California is on the cusp of putting the fast-food industry into a curious economic experiment – mandating a custom minimum wage for larger restaurant chains.
Come April, fast food’s biggest players will be paying workers $20 hourly vs. 2024’s statewide $16 wage floor. The thinking behind the legislation is that the industry’s workers have long been underpaid, and a bold move was required to get these poorly compensated workers some hope of surviving California’s high cost of living.
Economic history tells me that this labor-intensive industry, despite all of its protests about the government’s hand in the cost of doing business, has managed to thrive.
Fast food lives in a consumer sweet spot: demand, convenience and relative affordability. And this pay hike – equal to minimum wage increases during the past five years – will create grand economic unknowns.
Will jobs be cut? Restaurants closed? Automation expanded? Will prices skyrocket? A mix of these? Or none of the above? Already we’ve seen Pizza Hut franchisees say they’ll cut 2,000 drivers statewide due to the wage hikes.
But you cannot ignore the other side of this equation. As a workplace, fast food is a tough gig.

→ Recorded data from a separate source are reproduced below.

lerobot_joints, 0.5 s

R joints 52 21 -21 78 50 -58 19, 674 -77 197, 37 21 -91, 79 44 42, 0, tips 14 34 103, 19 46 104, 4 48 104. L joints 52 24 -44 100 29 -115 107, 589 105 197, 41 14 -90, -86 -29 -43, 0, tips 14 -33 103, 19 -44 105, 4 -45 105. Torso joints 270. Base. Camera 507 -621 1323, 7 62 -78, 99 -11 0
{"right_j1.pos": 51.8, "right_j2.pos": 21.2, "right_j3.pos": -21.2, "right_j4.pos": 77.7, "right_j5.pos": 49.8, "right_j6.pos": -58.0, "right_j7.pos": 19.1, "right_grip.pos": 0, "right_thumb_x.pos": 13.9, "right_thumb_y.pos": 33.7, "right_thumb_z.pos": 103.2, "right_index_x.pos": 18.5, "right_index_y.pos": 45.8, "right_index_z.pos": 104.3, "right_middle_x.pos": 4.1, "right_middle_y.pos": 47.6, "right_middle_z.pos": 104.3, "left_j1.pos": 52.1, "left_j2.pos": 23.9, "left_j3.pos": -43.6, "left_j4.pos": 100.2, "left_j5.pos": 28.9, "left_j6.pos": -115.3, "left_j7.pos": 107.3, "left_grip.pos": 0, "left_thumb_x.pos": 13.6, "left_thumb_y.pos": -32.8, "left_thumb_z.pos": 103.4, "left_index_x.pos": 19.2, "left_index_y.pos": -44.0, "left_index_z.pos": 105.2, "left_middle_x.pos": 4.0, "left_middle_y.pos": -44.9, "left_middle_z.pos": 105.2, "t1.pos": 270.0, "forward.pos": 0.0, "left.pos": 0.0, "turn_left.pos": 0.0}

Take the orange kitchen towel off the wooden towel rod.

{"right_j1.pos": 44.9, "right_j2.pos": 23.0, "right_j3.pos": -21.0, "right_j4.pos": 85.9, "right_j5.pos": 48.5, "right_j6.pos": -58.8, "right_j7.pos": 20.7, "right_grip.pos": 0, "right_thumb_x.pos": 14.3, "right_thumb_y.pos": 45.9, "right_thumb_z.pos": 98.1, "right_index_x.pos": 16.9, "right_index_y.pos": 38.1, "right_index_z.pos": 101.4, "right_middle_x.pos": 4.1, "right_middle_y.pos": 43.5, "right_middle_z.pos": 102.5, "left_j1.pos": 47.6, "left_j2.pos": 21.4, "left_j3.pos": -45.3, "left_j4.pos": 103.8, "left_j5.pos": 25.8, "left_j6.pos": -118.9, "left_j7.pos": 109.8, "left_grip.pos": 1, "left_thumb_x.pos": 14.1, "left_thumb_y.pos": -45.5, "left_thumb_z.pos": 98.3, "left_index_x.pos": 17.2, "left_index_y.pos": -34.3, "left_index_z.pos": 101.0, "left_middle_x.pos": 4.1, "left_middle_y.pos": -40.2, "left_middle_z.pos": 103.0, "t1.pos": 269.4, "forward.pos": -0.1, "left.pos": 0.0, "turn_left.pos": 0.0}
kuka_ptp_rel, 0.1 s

It’s typically part-time employment with challenging schedules and few, if any, benefits. This slice of food service workers is paid some of the state’s lowest wages. California food workers, by one federal calculation, earn $18 an hour on average vs. $35 for all workers statewide.
To understand this dichotomy, I filled my trusty spreadsheet with several employment and price stats for fast food – employment at limited-services restaurants; a California slice of the Consumer Price Index for dining out, and the minimum wage’s history.

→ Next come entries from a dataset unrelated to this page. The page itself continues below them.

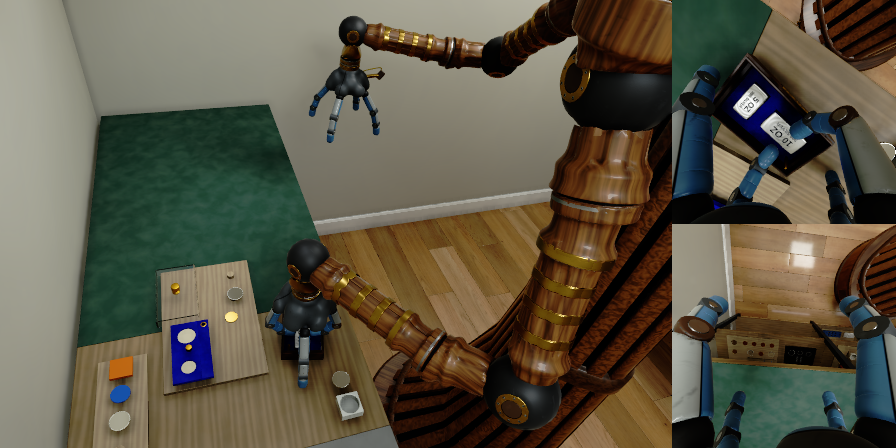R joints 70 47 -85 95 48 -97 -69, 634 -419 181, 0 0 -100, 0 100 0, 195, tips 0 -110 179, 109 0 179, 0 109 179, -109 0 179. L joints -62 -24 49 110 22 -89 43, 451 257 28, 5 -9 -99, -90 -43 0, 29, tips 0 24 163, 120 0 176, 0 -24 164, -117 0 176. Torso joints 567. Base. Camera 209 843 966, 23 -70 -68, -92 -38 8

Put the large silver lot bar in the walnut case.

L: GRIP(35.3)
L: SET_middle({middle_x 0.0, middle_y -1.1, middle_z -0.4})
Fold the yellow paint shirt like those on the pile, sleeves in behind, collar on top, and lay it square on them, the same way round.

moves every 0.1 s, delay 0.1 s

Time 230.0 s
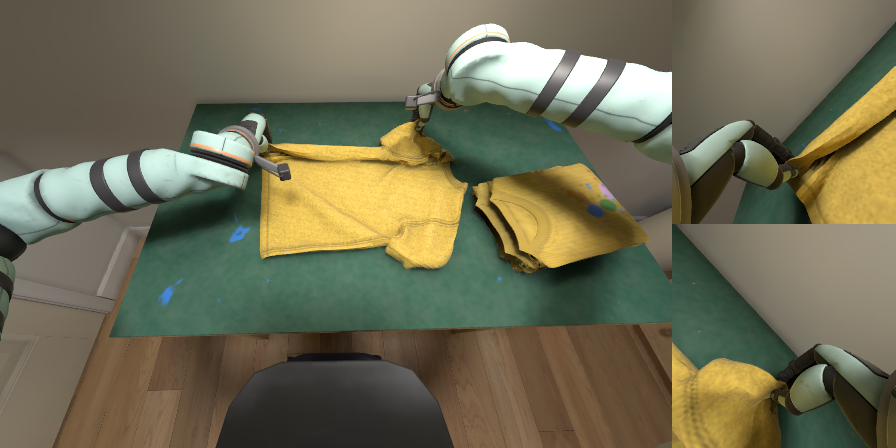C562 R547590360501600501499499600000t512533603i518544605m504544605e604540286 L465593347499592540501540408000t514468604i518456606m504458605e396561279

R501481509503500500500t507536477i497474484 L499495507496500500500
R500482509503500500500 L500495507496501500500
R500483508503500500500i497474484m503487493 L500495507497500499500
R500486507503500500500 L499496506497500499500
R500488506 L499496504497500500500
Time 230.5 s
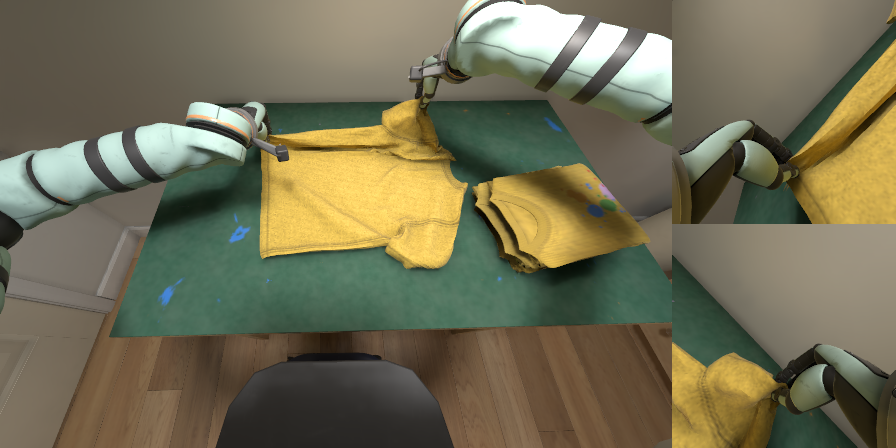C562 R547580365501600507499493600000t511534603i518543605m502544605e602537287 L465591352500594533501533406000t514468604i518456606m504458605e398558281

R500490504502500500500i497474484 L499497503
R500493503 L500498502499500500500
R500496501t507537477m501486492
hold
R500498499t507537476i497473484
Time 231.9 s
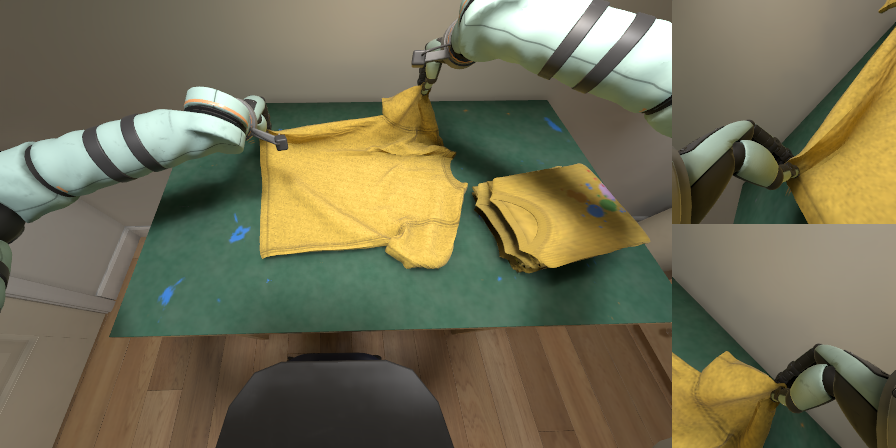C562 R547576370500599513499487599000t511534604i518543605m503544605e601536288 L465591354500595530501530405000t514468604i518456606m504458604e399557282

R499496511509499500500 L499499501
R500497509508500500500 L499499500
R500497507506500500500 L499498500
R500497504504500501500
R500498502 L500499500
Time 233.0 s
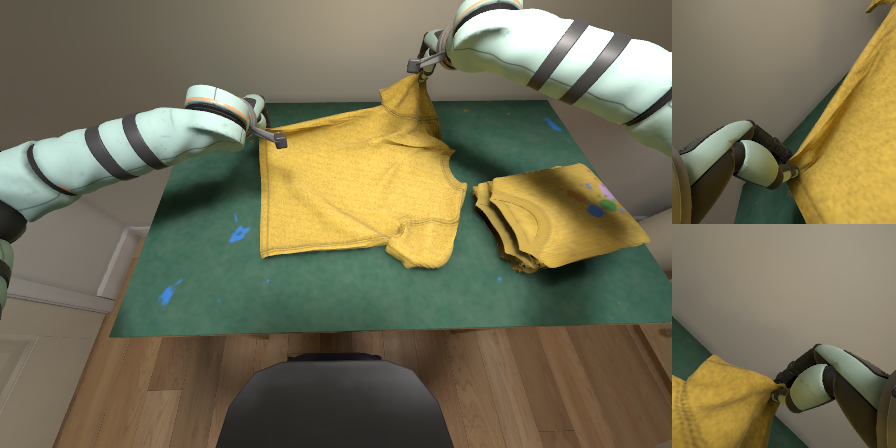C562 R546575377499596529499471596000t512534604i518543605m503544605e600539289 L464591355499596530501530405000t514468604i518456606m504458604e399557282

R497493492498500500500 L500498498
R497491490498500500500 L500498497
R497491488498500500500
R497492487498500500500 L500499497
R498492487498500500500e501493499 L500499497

What you see is that fast food is a significant, quick-growth industry. Limited-service restaurants employed 744,000 Californians in 2023 – that’s 4% of the state’s 18 million jobs.
And fast food’s addition of 431,000 workers since 1990 is nearly 8% of all California job growth. These worker additions are on par with the expansion of jobs in transportation and warehousing or local government.
Or look at it this way: Fast food’s 138% hiring spree since 1990 is triple the 44% job growth seen for all industries statewide.
That expansion happened as California’s minimum wage ballooned from $3.35 in 1990 to $15.50 last year. That’s a 363% jump in pay for the bottom-tier worker – nearly a fivefold pop. And it’s more than double the 167% jump in overall inflation.
And over the 33 years, dining-out costs for all kinds of eateries inflated only slightly more than the CPI – up 182%.
But look at fast food’s ebbs and flows over this third of a century, as I slice economic history into three chapters. Fast food’s quickest growth has come as wages and dining out costs jump the most.
1990-2000: $1 burger wars
This era featured big national chains battling for market share with a host of marketing ploys — from cheap food to big promotions for kids’ meals.
California fast food staffing grew by 107,000 or 34% growth, which doubled the statewide 16% hiring expansion. Fast food equaled 5% of the 2 million hires statewide.
This was a period where the minimum wage jumped 72% to $5.75 from $3.35. That was nearly double the 38% overall inflation rate.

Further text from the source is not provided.